None of my skirts would look good with a tail swinging about underneath. G-strings would need to be totally done away with altogether. Seams and stitching would need to work around this new hole at the back of underwear and outerwear and you’d never be able to put slacks on the wrong way round without exposing a little too much.
How would criminals be restrained? A third cuff would be required to restrain roaming appendages. Would barred cells become a luxury and be discarded in favour of vertically walled pits? Would the military create special ordnance for this new body-part; clip-on night-vision binoculars, tail-mounted grenade launchers, and camouflaged blades for close-quarters engagements? Would everyone have access to clip-on accessories like blender-attachments, the new improved tail-held whisk, the tail-controlled electric carving knife, and the specifically tailored for the tail mobile phone? Hands-free everyone, its the way forward.

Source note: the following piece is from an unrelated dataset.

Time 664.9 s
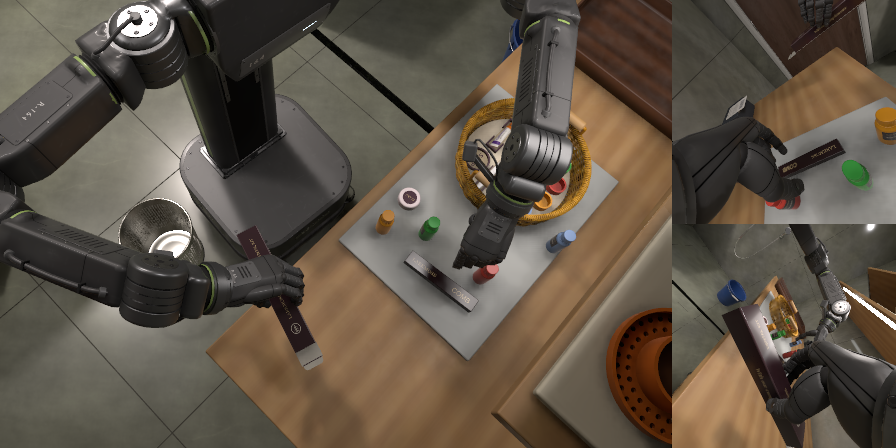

Tail design and accessories could become big business, with companies competing for the most aesthetically designed tails. Would we want hair-covered monkey-style tails? Leather-skinned, dragon-like demonic tails? Bare pink skin tails like arms without hands attached or sectioned chitinous tails as though we had giant millipedes protruding from our behinds?
At any rate, my cats don’t complain about their tails, but then they can’t talk and I can only be thankful of that. Maybe I wouldn’t dream about this so often if I’d had mine stepped on as often as they have.